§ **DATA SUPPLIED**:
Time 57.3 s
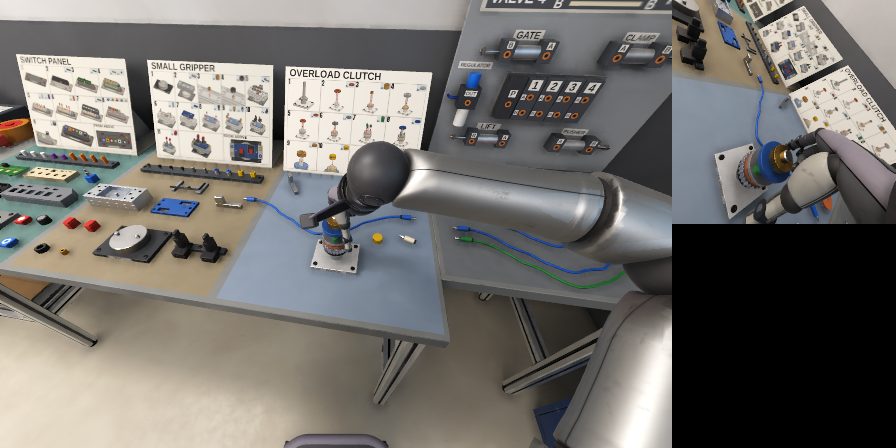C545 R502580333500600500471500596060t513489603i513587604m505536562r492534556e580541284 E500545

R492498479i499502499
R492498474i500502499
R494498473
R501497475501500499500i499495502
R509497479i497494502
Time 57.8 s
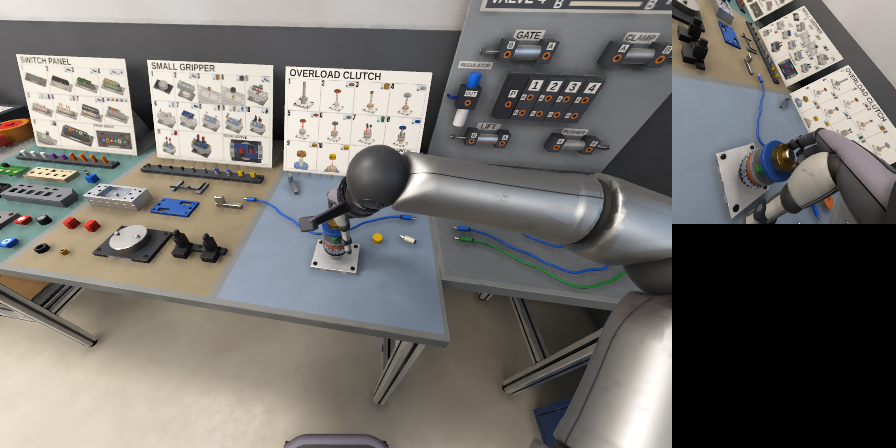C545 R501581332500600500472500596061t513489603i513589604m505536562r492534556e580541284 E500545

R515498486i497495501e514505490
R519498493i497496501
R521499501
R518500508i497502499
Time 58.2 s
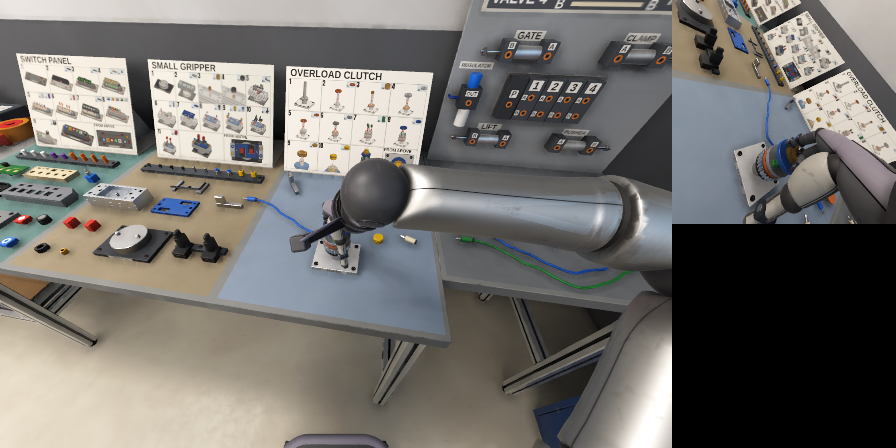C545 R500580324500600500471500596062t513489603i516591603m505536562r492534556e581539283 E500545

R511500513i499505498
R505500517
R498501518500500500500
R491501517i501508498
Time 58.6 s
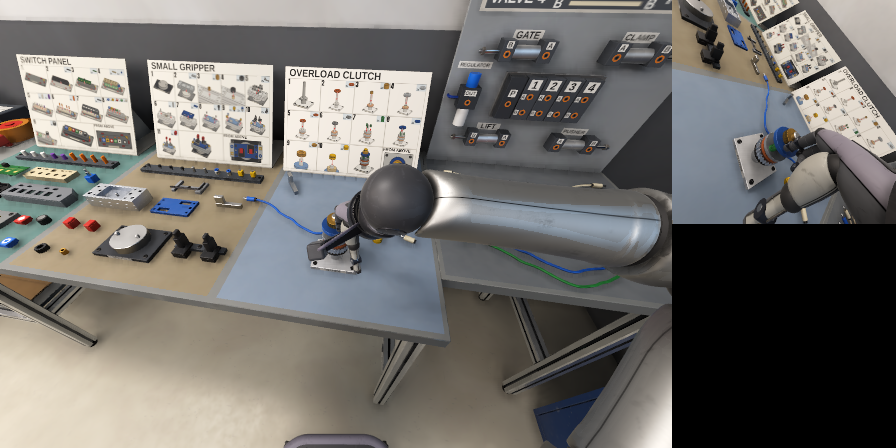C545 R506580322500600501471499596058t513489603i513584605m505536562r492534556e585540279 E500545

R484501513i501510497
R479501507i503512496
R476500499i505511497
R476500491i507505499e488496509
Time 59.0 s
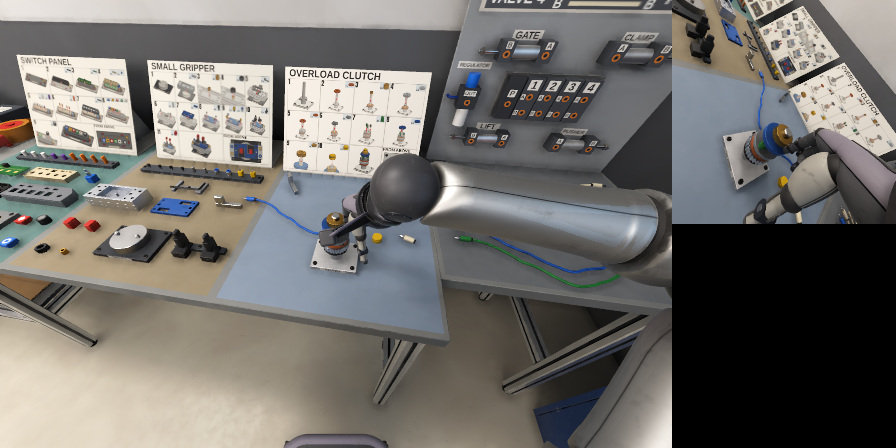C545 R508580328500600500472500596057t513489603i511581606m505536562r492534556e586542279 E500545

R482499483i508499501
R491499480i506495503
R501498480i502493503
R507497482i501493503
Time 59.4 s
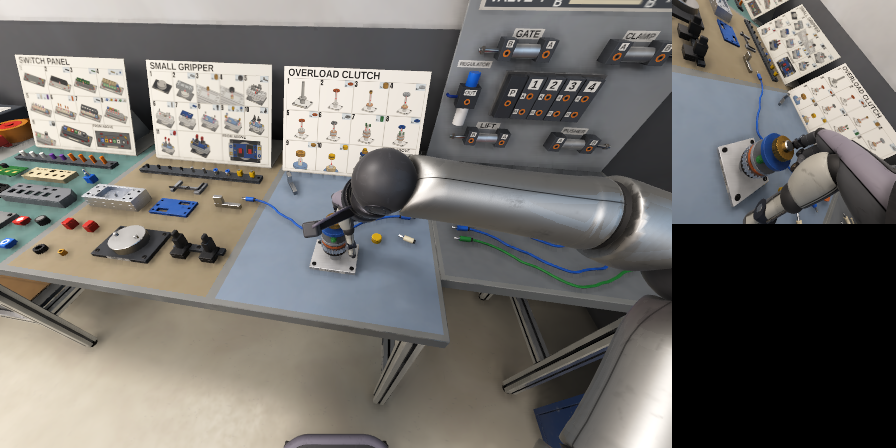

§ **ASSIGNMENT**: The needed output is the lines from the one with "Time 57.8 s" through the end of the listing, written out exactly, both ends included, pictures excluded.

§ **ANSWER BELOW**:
Time 57.8 s
C545 R501581332500600500472500596061t513489603i513589604m505536562r492534556e580541284 E500545

R515498486i497495501e514505490
R519498493i497496501
R521499501
R518500508i497502499
Time 58.2 s
C545 R500580324500600500471500596062t513489603i516591603m505536562r492534556e581539283 E500545

R511500513i499505498
R505500517
R498501518500500500500
R491501517i501508498
Time 58.6 s
C545 R506580322500600501471499596058t513489603i513584605m505536562r492534556e585540279 E500545

R484501513i501510497
R479501507i503512496
R476500499i505511497
R476500491i507505499e488496509
Time 59.0 s
C545 R508580328500600500472500596057t513489603i511581606m505536562r492534556e586542279 E500545

R482499483i508499501
R491499480i506495503
R501498480i502493503
R507497482i501493503
Time 59.4 s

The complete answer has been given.